Facing up to Enterprise AI

Digital leaders must navigate substantial challenges to successfully transition to the second phase of AI adoption. From working with a variety of organizations on AI and digital technology adoption, I have found that there are critical principles that form the core of a successful strategy to win the battle for enterprise AI.

The first is to ensure you adopt a business-centric AI strategy. Develop a clear AI strategy aligned with the organization's overall business objectives. Identify high-impact use cases and prioritize AI initiatives accordingly.

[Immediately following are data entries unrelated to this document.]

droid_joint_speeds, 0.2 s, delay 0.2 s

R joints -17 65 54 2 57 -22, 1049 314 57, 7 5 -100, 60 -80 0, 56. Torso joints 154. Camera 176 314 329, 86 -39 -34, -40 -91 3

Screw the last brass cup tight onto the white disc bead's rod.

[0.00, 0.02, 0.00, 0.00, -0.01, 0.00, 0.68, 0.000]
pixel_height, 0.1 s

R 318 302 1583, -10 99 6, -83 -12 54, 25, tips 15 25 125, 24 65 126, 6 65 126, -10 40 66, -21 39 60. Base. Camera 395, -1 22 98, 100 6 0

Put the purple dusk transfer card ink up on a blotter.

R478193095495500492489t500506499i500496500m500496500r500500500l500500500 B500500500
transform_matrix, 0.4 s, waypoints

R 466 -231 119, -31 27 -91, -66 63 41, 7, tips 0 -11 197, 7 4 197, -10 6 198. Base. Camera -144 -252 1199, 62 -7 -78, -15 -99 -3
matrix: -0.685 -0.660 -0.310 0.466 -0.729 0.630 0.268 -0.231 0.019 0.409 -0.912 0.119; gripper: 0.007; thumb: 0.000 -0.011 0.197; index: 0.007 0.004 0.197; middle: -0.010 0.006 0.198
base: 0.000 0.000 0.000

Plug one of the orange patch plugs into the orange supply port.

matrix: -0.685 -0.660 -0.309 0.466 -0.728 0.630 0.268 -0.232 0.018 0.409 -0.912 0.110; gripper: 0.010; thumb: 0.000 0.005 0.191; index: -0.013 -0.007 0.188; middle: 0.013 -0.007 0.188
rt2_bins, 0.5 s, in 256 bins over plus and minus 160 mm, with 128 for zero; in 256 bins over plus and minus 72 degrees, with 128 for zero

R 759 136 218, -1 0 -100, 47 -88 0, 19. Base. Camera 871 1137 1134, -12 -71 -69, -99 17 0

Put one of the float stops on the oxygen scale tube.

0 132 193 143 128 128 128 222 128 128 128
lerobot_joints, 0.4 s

Second, ensure you promote a clear data-driven culture across the organization. Foster a data-driven culture where data is seen as a strategic asset. Invest in data quality, governance, and accessibility.

Third, it is essential you invest sufficiently to build and develop your AI talent. Invest in AI talent development programs and create a collaborative environment where data scientists, engineers, and business leaders work together.

As our understanding of AI matures, these 3 principles can form a central core of an organization’s enterprise AI strategy. However, in practice the journey to enterprise AI is complex and demanding. Organizations that successfully navigate this transition will gain a competitive advantage, drive innovation, and create new business models. Make no mistake, the battle for the next phase of enterprise AI is underway.